Models don’t reason. They classify and predict. If the prediction is wrong, explaining why is pretty hard, or maybe impossible. So you just need to iterate over and over on the data to try and fix it. It might, and it might not.
My understanding is that it's actually quite difficult to implement a rule for "don't drive at full speed into solid objects" because solid objects are somewhat difficult to reliably identify.
That video also seems like they were driving insanely fast on a foggy day. Quite possibly setting the speed offset way higher than the speed limit. A human could have easily not seen the train as well at that speed.
During fog your speed limit should be determined by your braking distance and visibility. Period.
I wonder whether the autopilot would have performed better if travelling at a more reasonable speed.
He doesn't seem to drive that fast, he drove at a constant speed only to stop at the very last second. Had he been driving too fast, he would have been right into the train and probably not here to post on Twitter.
The car didn't slow down even as the train was clearly visible.

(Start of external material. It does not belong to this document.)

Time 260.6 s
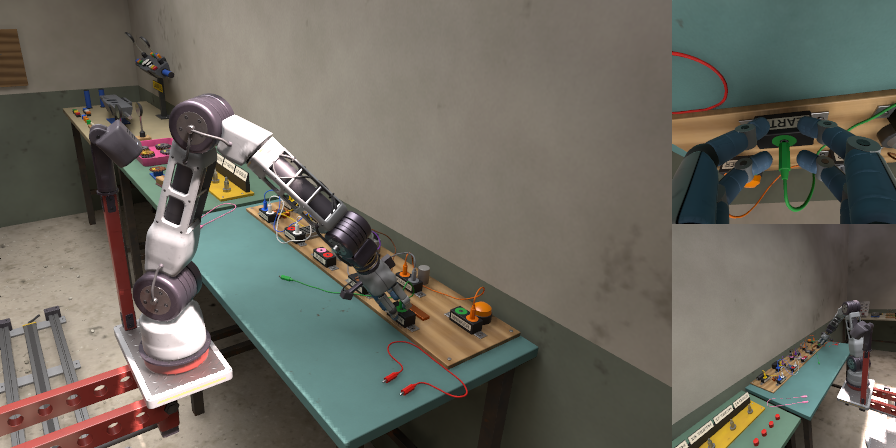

An attentive human would have not only seen the train but also the very obvious flashing lights and have absolutely not problem stopping in time.
EDIT: From the link, it seems FSD was set by the car to about 61~63 MPH on a 55 MPH road, which is the speed most people drive on ( https://teslamotorsclub.com/tmc/threads/ap-fsd-related-crash... ). Considering the conditions, it is a little fast, but not unreasonably so. It took about 5 seconds from seeing the train to the crash,
most of it at constant speed, so, a distance of about 140m. At that speed, stopping distance is about 100m, enough to stop in time. And that's for the unlit train, lights can be seen from much further as they are all visible at the start of the video.
It's possible/likely that if such a safeguard is implemented, the self-driving systems would be unusable as it'd trip the safeguard either way too frequently or at unacceptable times.
Obviously they have that. The issue is that they don't recognize solid, stationary objects all the time. Which you'd think would be easy, but turns out it isn't.